European brands to hire 25 local engineers
European retailers will hire 25 Bangladeshi engineers along with international inspectors for evaluating garment factories for structural soundness and fire safety, a top official said yesterday.
“That way we will have an inspection team with a combination of international expertise and knowledge of local circumstances,” Jyrki Raina, general secretary of the IndustriALL Global Union, which was instrumental in drafting in the Accord on Fire and Building Safety in Bangladesh, told reporters at a press conference.
His comments come as the Bangladesh Garment Manufacturers and Exporters Association (BGMEA), the sector's apex trade body, expressed its strong reservation about the inspection standards of the Accord, particularly about the hiring of foreign inspectors.
Raina said the technical standards for inspection would be the same for the Accord, the Alliance for Bangladesh Worker Safety and the Bangladeshi partners.
“It is a joint standard for all of us who operate in Bangladesh. It was very important for us to come up with a credible and adequate standard. Otherwise, we don't have credibility.”
“However, we will advance step by step and there will be flexibility. But we will not compromise on the standards because that would mean compromising on the lives of workers.”
Raina said the Accord went through an international tender for recruiting the foreign inspectors, as this was also a question of credibility.
The Accord, which has been signed by 150 brands, would inspect 1,500 factories by September this year. The inspection will start with 30 international inspectors and by next week another 40 would join.
“This will have a profound change, as a pilot inspection last year showed that there are certain problems and there will be a lot of repairs to be done.”
The labour leader said the minimum wage has to increase gradually towards the level of living wages, such that every worker can work reasonable hours and still get a decent living.
“The garment workers are toiling 60 to 62 hours a week in the factories—they don't have any life. This is unhealthy and inhumane, and it is being seen by the consumers around the world.”
He, however, said the 77 percent increase in minimum wage to Tk 5,300, or $67 a month, is a step in the right direction. “But the annual revision of the minimum wage needs to continue.”
The IndustriALL general secretary went on to urge the factory owners not to be afraid of implementing the minimum wage, as wages are increasing in Bangladesh's competitor countries.
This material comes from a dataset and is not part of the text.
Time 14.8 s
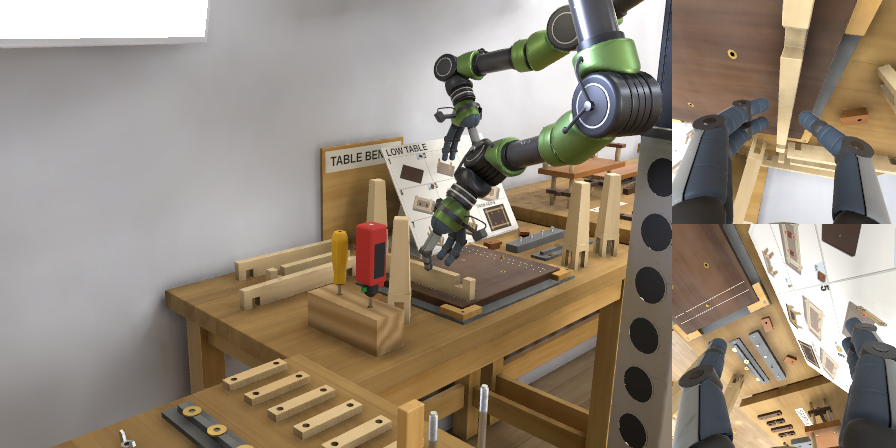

“It means Bangladesh will maintain its competitive position. Brands will not move away because of the minimum wage. On the contrary, the brands support the idea of a living wage.”
He said Indonesian workers' minimum wage stands at over $200 a month, both China's and Thailand's $200 and Cambodia's $100. “If we don't care for the workers, there will be social unrest.”
Forty percent of the garment factories are yet to implement the minimum wage, Raina said, citing a recent study by the BGMEA.
“Obviously, this is a problem—we are working on it.”
The union leader said there are changes and amendments in the positive direction under the labour law. “But they are not enough. The labour law in Bangladesh is not compliant yet with the norms
of the International Labour Organisation.”
“As long as this is the situation, the United States will not change its decision on Generalised System of Preference. The European Union is also following the development closely and may take a decision.”
Raina said he would raise all the points during his discussion with the government.
“We will ask the government to continue to work on the labour law reform, especially concerning the export processing zones.”
The IndustriALL general secretary said the global federation union would work to make the country's garment industry safe and sustainable in five years.
He said the government approval for over 100 trade unions, covering 40,000 workers, last year is a positive step.
“This year there will be unions in another 100 factories,” Raina said, adding that the IndustriALL plans to organise training programmes in association with the BGMEA to educate the newly set up trade unions and the factory management representatives on how to create a win-win solution in the workplace.
But setting up trade unions alone is not enough, as factory workers involved in forming unions in the past were unilaterally fired, he said.
Raina also disclosed how the American brands declined to join the Accord.
“The IndustriALL wanted to get the American brands and buyers to the Accord. We worked very hard on that. Wal-Mart never replied. They even participated in one negotiation and they just sat there and said nothing during the two days.”
Wal-Mart is the largest single buyer of Bangladeshi garment products.
Raina said there were some negotiations with another American brand GAP but it finally fell through. Other brands never came forward.
He went on to say that the IndustriALL would conduct a big public campaign to show how unserious the Alliance, a platform of 26 American brands, is.
Sudhershan Rao Sarde, secretary of IndustriALL Global Union for South Asia, Nazrul Islam Khan, president of IndustriALL Bangladesh Council, and Ramesh Chandra Roy, secretary general of IndustriALL Bangladesh Council, were present at the press conference.
Geneva-based IndustriALL Global Union represents 50 million workers in 140 countries.